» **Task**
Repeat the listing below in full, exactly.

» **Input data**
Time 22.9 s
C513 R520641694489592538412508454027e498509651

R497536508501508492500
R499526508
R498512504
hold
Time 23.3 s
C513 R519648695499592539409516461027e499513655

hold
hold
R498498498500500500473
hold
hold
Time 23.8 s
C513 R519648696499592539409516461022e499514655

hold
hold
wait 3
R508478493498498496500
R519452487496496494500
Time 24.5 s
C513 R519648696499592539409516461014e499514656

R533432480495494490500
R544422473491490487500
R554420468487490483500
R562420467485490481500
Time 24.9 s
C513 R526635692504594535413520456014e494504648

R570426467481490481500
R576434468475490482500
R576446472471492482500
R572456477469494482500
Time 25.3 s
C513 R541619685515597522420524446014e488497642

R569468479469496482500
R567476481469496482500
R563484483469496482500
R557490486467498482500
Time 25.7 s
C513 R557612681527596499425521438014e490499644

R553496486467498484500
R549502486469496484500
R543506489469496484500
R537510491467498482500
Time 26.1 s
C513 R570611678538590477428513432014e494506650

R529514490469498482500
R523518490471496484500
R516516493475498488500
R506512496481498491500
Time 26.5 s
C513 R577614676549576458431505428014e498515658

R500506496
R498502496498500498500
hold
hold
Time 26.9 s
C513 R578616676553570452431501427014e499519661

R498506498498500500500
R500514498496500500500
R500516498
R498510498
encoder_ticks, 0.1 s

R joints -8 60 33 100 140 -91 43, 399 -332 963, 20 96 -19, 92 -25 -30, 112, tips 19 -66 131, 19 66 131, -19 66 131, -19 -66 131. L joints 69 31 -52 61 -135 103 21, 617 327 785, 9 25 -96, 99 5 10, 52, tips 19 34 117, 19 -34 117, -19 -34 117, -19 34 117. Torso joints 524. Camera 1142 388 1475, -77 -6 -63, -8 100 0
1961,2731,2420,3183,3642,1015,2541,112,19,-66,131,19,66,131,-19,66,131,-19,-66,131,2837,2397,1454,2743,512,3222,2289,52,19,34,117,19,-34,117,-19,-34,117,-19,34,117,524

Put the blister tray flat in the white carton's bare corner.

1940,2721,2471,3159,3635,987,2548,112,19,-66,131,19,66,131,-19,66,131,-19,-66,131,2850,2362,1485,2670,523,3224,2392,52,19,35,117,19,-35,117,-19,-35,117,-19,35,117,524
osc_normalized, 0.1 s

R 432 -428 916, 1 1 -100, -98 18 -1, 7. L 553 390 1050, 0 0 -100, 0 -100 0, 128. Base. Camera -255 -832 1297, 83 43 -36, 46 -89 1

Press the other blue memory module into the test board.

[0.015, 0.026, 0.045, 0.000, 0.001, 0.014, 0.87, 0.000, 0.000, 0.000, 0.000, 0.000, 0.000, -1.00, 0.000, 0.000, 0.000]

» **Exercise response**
Time 22.9 s
C513 R520641694489592538412508454027e498509651

R497536508501508492500
R499526508
R498512504
hold
Time 23.3 s
C513 R519648695499592539409516461027e499513655

hold
hold
R498498498500500500473
hold
hold
Time 23.8 s
C513 R519648696499592539409516461022e499514655

hold
hold
wait 3
R508478493498498496500
R519452487496496494500
Time 24.5 s
C513 R519648696499592539409516461014e499514656

R533432480495494490500
R544422473491490487500
R554420468487490483500
R562420467485490481500
Time 24.9 s
C513 R526635692504594535413520456014e494504648

R570426467481490481500
R576434468475490482500
R576446472471492482500
R572456477469494482500
Time 25.3 s
C513 R541619685515597522420524446014e488497642

R569468479469496482500
R567476481469496482500
R563484483469496482500
R557490486467498482500
Time 25.7 s
C513 R557612681527596499425521438014e490499644

R553496486467498484500
R549502486469496484500
R543506489469496484500
R537510491467498482500
Time 26.1 s
C513 R570611678538590477428513432014e494506650

R529514490469498482500
R523518490471496484500
R516516493475498488500
R506512496481498491500
Time 26.5 s
C513 R577614676549576458431505428014e498515658

R500506496
R498502496498500498500
hold
hold
Time 26.9 s
C513 R578616676553570452431501427014e499519661

R498506498498500500500
R500514498496500500500
R500516498
R498510498
encoder_ticks, 0.1 s

R joints -8 60 33 100 140 -91 43, 399 -332 963, 20 96 -19, 92 -25 -30, 112, tips 19 -66 131, 19 66 131, -19 66 131, -19 -66 131. L joints 69 31 -52 61 -135 103 21, 617 327 785, 9 25 -96, 99 5 10, 52, tips 19 34 117, 19 -34 117, -19 -34 117, -19 34 117. Torso joints 524. Camera 1142 388 1475, -77 -6 -63, -8 100 0
1961,2731,2420,3183,3642,1015,2541,112,19,-66,131,19,66,131,-19,66,131,-19,-66,131,2837,2397,1454,2743,512,3222,2289,52,19,34,117,19,-34,117,-19,-34,117,-19,34,117,524

Put the blister tray flat in the white carton's bare corner.

1940,2721,2471,3159,3635,987,2548,112,19,-66,131,19,66,131,-19,66,131,-19,-66,131,2850,2362,1485,2670,523,3224,2392,52,19,35,117,19,-35,117,-19,-35,117,-19,35,117,524
osc_normalized, 0.1 s

R 432 -428 916, 1 1 -100, -98 18 -1, 7. L 553 390 1050, 0 0 -100, 0 -100 0, 128. Base. Camera -255 -832 1297, 83 43 -36, 46 -89 1

Press the other blue memory module into the test board.

[0.015, 0.026, 0.045, 0.000, 0.001, 0.014, 0.87, 0.000, 0.000, 0.000, 0.000, 0.000, 0.000, -1.00, 0.000, 0.000, 0.000]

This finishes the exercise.